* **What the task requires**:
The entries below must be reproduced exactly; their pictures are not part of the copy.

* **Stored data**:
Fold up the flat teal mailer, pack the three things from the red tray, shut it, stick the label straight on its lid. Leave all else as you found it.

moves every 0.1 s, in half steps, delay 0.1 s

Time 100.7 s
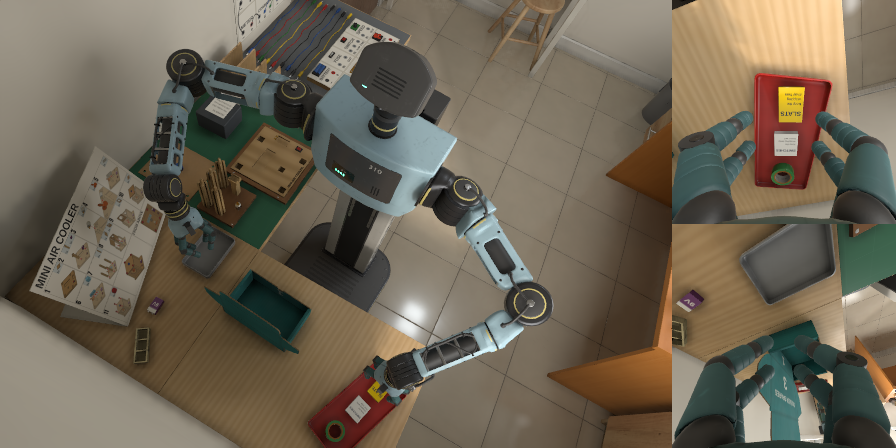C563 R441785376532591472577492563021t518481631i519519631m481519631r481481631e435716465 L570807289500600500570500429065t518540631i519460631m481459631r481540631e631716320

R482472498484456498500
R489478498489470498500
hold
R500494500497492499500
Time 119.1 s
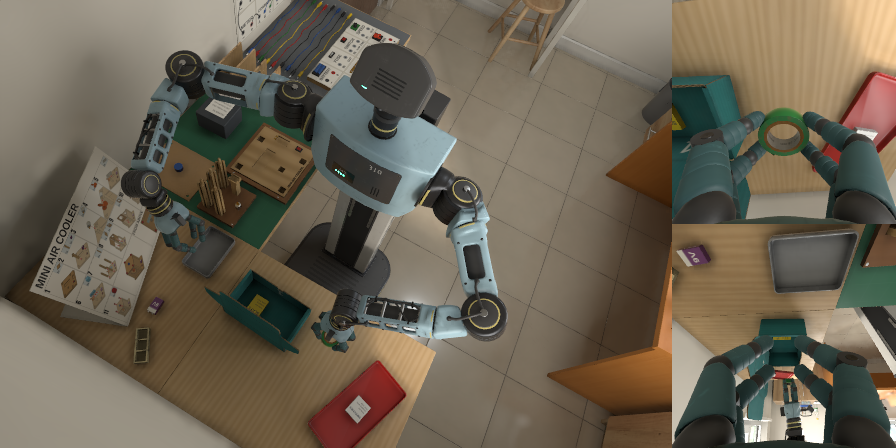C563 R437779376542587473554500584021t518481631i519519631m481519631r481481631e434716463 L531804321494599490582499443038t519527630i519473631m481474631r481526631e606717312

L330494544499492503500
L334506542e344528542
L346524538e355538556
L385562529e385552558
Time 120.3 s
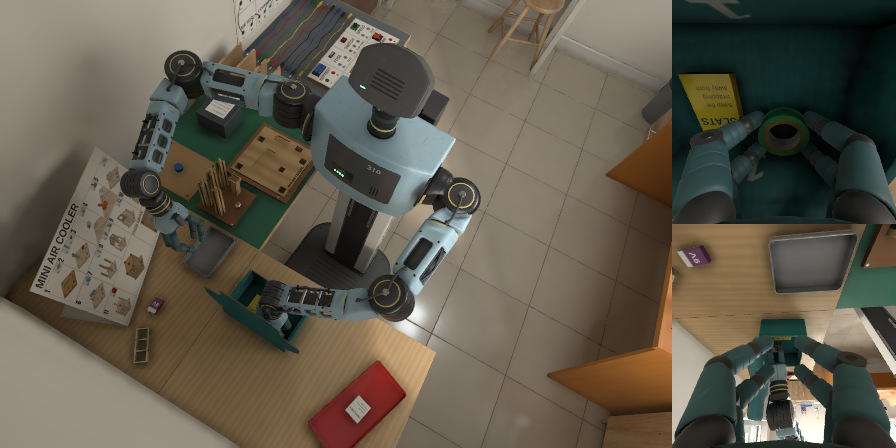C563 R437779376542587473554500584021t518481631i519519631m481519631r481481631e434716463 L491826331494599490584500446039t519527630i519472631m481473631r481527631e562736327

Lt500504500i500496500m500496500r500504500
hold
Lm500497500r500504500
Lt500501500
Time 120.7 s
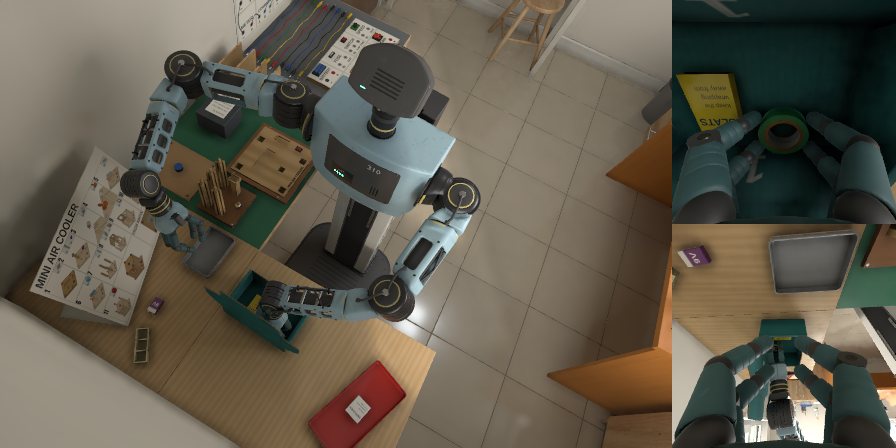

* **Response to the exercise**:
Fold up the flat teal mailer, pack the three things from the red tray, shut it, stick the label straight on its lid. Leave all else as you found it.

moves every 0.1 s, in half steps, delay 0.1 s

Time 100.7 s
C563 R441785376532591472577492563021t518481631i519519631m481519631r481481631e435716465 L570807289500600500570500429065t518540631i519460631m481459631r481540631e631716320

R482472498484456498500
R489478498489470498500
hold
R500494500497492499500
Time 119.1 s
C563 R437779376542587473554500584021t518481631i519519631m481519631r481481631e434716463 L531804321494599490582499443038t519527630i519473631m481474631r481526631e606717312

L330494544499492503500
L334506542e344528542
L346524538e355538556
L385562529e385552558
Time 120.3 s
C563 R437779376542587473554500584021t518481631i519519631m481519631r481481631e434716463 L491826331494599490584500446039t519527630i519472631m481473631r481527631e562736327

Lt500504500i500496500m500496500r500504500
hold
Lm500497500r500504500
Lt500501500
Time 120.7 s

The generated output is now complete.